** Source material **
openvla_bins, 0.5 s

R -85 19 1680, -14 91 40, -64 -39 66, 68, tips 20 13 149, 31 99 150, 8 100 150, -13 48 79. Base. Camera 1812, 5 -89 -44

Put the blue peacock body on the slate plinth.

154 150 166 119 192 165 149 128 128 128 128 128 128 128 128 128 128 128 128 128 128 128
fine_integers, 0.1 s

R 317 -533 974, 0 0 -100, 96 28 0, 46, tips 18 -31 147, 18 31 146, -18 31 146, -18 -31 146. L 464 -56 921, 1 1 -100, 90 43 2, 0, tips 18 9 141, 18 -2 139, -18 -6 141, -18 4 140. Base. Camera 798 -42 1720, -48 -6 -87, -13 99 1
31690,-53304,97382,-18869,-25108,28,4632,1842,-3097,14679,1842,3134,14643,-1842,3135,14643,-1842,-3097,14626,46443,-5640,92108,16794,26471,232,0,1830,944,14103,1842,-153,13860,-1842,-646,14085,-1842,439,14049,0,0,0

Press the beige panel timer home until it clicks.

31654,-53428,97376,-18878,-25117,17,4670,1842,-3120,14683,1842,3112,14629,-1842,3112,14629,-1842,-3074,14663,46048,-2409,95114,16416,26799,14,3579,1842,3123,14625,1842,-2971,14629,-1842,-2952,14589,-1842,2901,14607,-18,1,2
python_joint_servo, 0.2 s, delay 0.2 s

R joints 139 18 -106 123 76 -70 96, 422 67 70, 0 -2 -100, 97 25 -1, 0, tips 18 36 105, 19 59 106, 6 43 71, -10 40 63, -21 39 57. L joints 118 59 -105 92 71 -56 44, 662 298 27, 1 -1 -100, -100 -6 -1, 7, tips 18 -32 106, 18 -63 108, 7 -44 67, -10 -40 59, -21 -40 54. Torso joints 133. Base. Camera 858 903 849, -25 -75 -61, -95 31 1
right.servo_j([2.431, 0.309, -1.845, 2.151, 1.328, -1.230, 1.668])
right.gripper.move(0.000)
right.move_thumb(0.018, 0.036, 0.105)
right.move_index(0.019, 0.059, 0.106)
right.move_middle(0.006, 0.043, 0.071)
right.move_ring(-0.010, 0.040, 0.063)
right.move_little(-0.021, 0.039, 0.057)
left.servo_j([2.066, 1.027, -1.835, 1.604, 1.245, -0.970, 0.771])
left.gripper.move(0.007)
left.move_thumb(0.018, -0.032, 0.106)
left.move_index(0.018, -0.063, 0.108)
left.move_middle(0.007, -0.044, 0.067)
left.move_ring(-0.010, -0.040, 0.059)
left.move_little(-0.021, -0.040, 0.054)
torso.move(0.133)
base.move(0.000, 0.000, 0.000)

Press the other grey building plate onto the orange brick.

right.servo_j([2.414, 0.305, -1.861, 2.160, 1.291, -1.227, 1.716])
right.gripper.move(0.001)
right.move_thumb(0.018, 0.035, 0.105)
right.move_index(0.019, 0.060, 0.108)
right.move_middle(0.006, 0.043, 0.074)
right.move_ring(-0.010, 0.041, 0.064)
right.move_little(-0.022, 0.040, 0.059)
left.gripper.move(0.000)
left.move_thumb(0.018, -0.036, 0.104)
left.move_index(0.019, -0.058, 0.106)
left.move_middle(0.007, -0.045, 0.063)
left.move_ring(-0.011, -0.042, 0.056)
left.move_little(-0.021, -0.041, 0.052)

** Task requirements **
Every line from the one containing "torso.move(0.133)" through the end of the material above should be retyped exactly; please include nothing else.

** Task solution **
torso.move(0.133)
base.move(0.000, 0.000, 0.000)

Press the other grey building plate onto the orange brick.

right.servo_j([2.414, 0.305, -1.861, 2.160, 1.291, -1.227, 1.716])
right.gripper.move(0.001)
right.move_thumb(0.018, 0.035, 0.105)
right.move_index(0.019, 0.060, 0.108)
right.move_middle(0.006, 0.043, 0.074)
right.move_ring(-0.010, 0.041, 0.064)
right.move_little(-0.022, 0.040, 0.059)
left.gripper.move(0.000)
left.move_thumb(0.018, -0.036, 0.104)
left.move_index(0.019, -0.058, 0.106)
left.move_middle(0.007, -0.045, 0.063)
left.move_ring(-0.011, -0.042, 0.056)
left.move_little(-0.021, -0.041, 0.052)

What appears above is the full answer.